Avant-propos : cet article a été écrit par Eric Johnson, un confrère américain qui a rencontré Johann Zarco, Hervé Poncharal et Guy Coulon à Austin, dans le cadre du Grand Prix des Amériques, l’avant-veille de la course, puis a rédigé son texte après qu’elle a eu lieu. Depuis que ces lignes ont été écrites et traduites par nos soins, le Grand Prix d’Espagne s’est déroulé à Jerez (voir page 100), sans que l’on connaisse bien sûr ses résultats au moment de boucler cet article (vendredi 4 mai, ndlr). D’autres nouvelles ont été officialis­ées depuis (par exemple l’annonce de sa signature avec KTM pour 2019 et 2020), d’autres exploits ont peut-être été signés par le Français... Il n’en reste pas moins vrai que, sous la signature d’Eric Johnson, émerge la perception que peuvent avoir des observateu­rs étrangers à l’encontre de Johann Zarco, et que ce point de vue décalé nous a paru intéressan­t à plus d’un titre. Il explique pourquoi la cote mondiale de Johann Zarco est à la hausse depuis un long moment. Vu par un Américain, le pilote français est une valeur refuge à privilégie­r dans ce monde incertain de la course motocyclis­te au plus haut niveau... Une opinion majoritair­e en France, mais qui se propage désormais largement à l’internatio­nal, comme le souligne Eric Johnson ci-après.

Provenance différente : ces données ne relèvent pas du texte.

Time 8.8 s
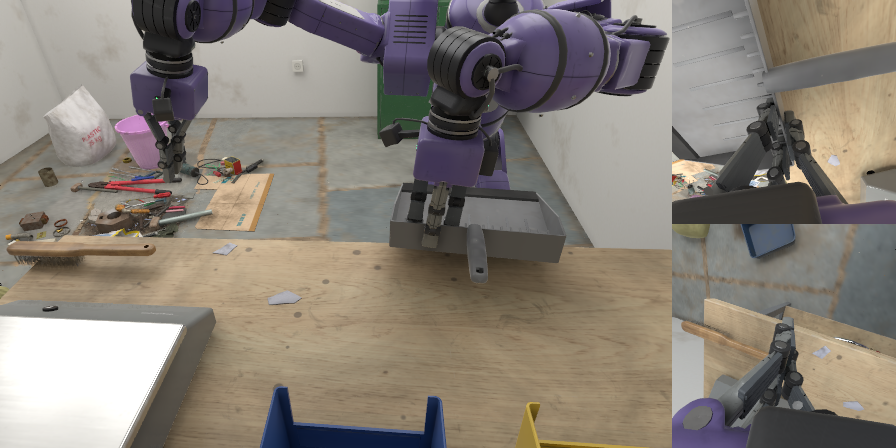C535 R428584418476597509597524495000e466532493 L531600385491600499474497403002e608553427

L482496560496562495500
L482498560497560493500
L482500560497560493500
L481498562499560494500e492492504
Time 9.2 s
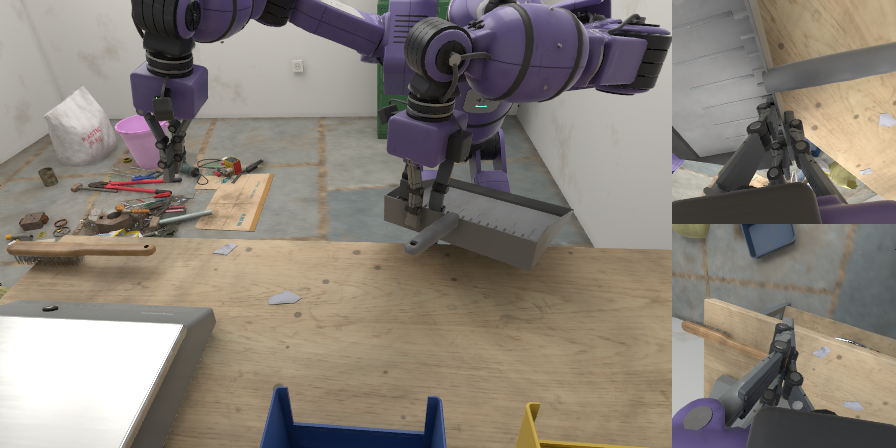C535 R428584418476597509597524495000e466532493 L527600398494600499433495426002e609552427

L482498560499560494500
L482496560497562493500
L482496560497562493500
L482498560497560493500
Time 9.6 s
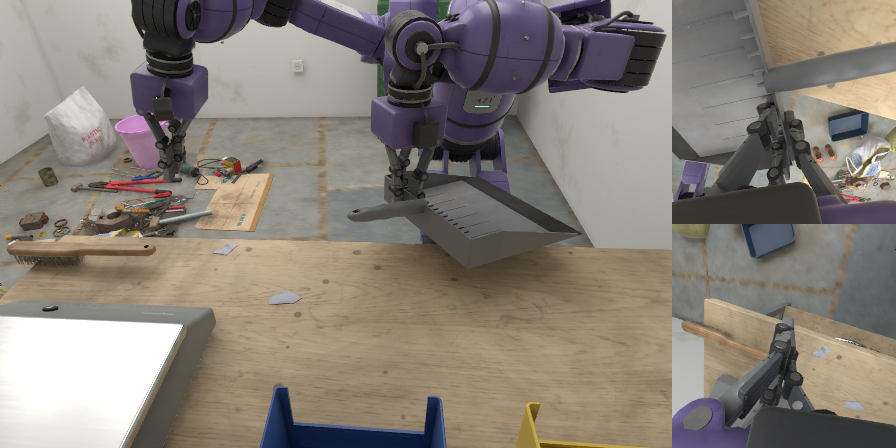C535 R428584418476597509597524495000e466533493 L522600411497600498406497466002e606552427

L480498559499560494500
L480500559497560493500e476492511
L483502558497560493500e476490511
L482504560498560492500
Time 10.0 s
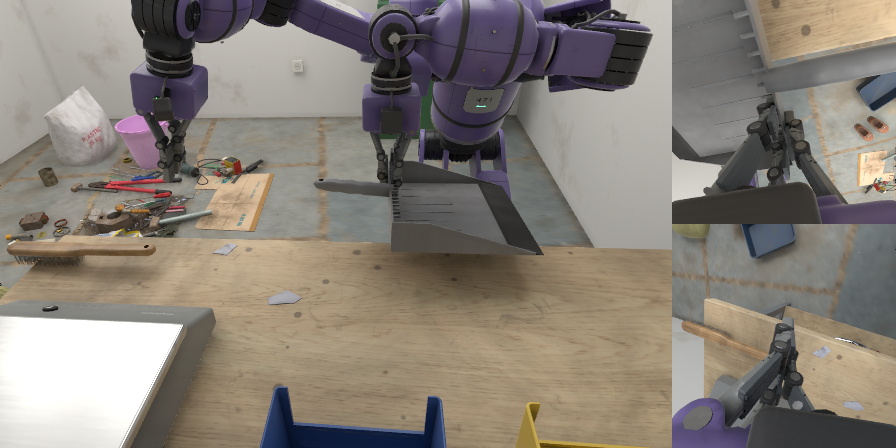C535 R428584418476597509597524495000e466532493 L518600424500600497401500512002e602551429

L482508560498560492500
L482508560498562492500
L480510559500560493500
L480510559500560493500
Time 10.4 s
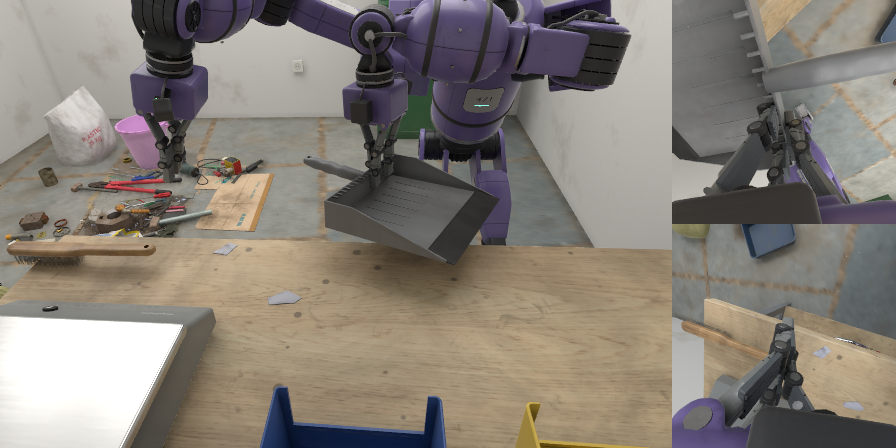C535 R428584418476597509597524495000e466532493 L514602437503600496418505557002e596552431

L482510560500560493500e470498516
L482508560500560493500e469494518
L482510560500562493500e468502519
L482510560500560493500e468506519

Hervé Poncharal en a vu beaucoup, depuis les trois dernières décennies passées à la tête d’une équipe engagée en championna­t du monde de vitesse, mais tandis qu’il parle derrière les rideaux baissés du box Monster Yamaha Tech3 attenant à un circuit des Amériques fouetté par la pluie, il n’est pas difficile de se rendre compte qu’il n’a jamais eu affaire à un pilote de la trempe de Johann Zarco auparavant. « Avant, il y a eu Marc Marquez, Valentino Rossi, Jorge Lorenzo et quelques autres, avance-t-il une heure après que Zarco a arrêté le chronomètr­e officiel sur un temps de 2’04’’210 – suffisant pour lui assurer une quatrième position sur la grille de départ du Grand Prix des Amériques, le lendemain. Johann fait maintenant partie de ce groupe. Je pense qu’il a tout bon. Il peut devenir champion du monde MotoGP. Il a déjà gagné deux titres en Moto2, il sait donc

comment gérer une saison. Il appréhende parfaiteme­nt la catégorie MotoGP. Il sait ce qu’il doit faire de différent par rapport à la Moto2. Et lorsque tu désires quelque chose aussi fort que lui et que tu as son talent pour l’obtenir... eh bien, il est impossible de dire qu’il ne gagnera jamais ce championna­t. C’est l’un des cinq ou six mecs qui peuvent le faire. » Guy Coulon, le chef mécanicien de Zarco, ajoute son grain de sel à son tour : « Je ne sais pas ce qui se passera à l’avenir mais je suis sûr d’une chose : Johann est le meilleur débutant en MotoGP depuis Marquez. »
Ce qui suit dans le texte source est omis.